Cuenta la historia que cuando Nehemías llegó a Jerusalén tras el exilio, no encontró un plan de obras ni una dirigencia dispuesta a resolver el desastre. Encontró ruinas y una población paralizada por el desánimo, esperando que una solución milagrosa viniera a restaurar lo que el tiempo y las crisis habían destruido.
Nehemías no dio discursos rimbombantes. Hizo lo que todo líder pragmático debe hacer: evaluó el terreno, midió los daños y diseñó un método operativo. Entendió que las estructuras no se levantan esperando que otros hagan el trabajo.

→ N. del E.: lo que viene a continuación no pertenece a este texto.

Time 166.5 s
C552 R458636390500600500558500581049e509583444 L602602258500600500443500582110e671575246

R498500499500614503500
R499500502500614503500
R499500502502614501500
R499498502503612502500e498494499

La clave de la reconstrucción fue una decisión de una simplicidad brillante: cada familia, cada gremio y cada sector se hizo responsable de levantar el tramo de muralla que tenía justo frente a su propia casa.
El ganadero no fue a construir el portón principal; levantó su metro cuadrado. El comerciante aseguró su esquina. El agricultor amuralló su lindero. Ninguno tenía la capacidad de reconstruir la ciudad por sí solo, pero la suma coordinada de esos esfuerzos sectoriales cerró las brechas de toda la ciudad. Al mismo tiempo, los constructores trabajaban con una mano en la mezcla y la otra sosteniendo sus herramientas de resguardo: producir y proteger el avance al mismo tiempo.

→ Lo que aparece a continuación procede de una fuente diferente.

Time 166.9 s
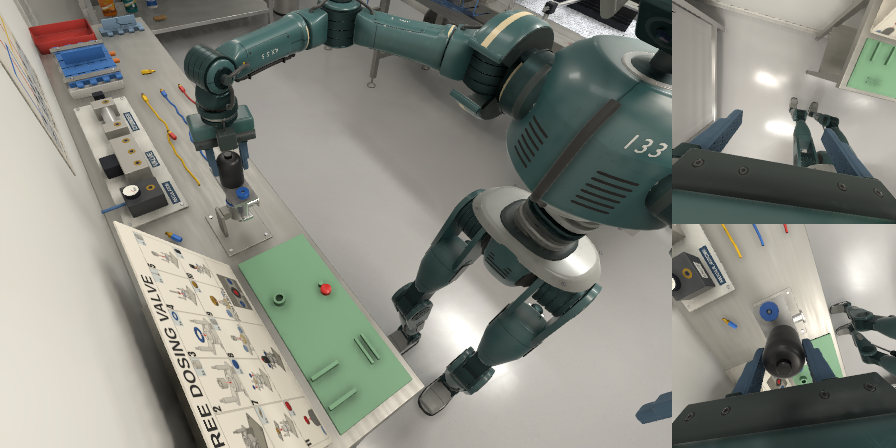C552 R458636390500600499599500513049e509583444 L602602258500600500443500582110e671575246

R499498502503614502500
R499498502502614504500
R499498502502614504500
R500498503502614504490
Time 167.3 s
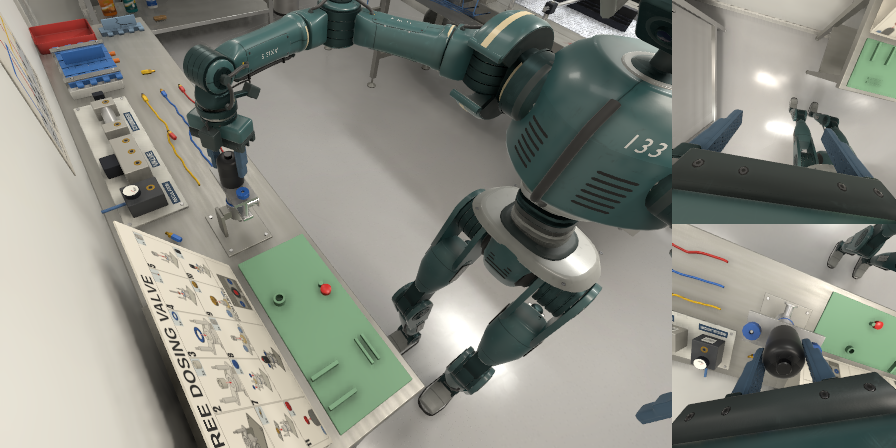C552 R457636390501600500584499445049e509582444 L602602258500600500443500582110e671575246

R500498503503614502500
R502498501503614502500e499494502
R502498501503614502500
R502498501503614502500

Como advertía el filósofo español José Ortega y Gasset, «una nación no se forma por la simple convivencia de vecinos, sino por el esfuerzo conjunto para llevar a cabo un gran proyecto». La cohesión real no nace de la cercanía geográfica ni de los lemas, sino de la acción compartida hacia un propósito común.
El espejo venezolano
Al mirar a la Venezuela de hoy, el paralelismo es inevitable. Llevamos años atrapados en la ilusión del movimiento: discusiones de cúpula que generan ruido pero pocos resultados tangibles, y la eterna expectativa de una solución que baje desde las alturas.
Pero la sociedad productiva viaja a otra velocidad. La gente y las empresas entendieron que el costo de no hacer nada ya superó al costo de equivocarse.
Hoy, la verdadera recuperación del país ocurre en la articulación pragmática del sector productivo: cuando el ganadero sostiene la producción de alimentos; cuando el comerciante busca vías de distribución eficientes; cuando el sector financiero se conecta con el bien tangible (están en eso); cuando la educación se orienta al trabajo real.
El error ha sido pretender que un solo actor resuelva el dilema nacional. La lección de Nehemías y de la historia es que el desarrollo no es obra de un mesías, sino de un modelo asociativo y coordinado.
Unir los tramos para construir certidumbre
De nada sirve que un sector levante un segmento de muralla impecable si el de al lado deja el suyo abierto. Cuando los sectores operan como islas aisladas, el esfuerzo se diluye.
Venezuela no necesita más diagnósticos de micrófono. Necesita que cada sector asuma con rigor el tramo de muralla que le corresponde, bajo una visión común de integración. Trabajar con una mano en la ejecución diaria y con la otra protegiendo la viabilidad de sus proyectos.
La certeza del futuro no se predice; se construye metro a metro, con pragmatismo y resultados compartidos. Es hora de dejar de mirar al horizonte e iniciar la tarea en el frente que nos toca.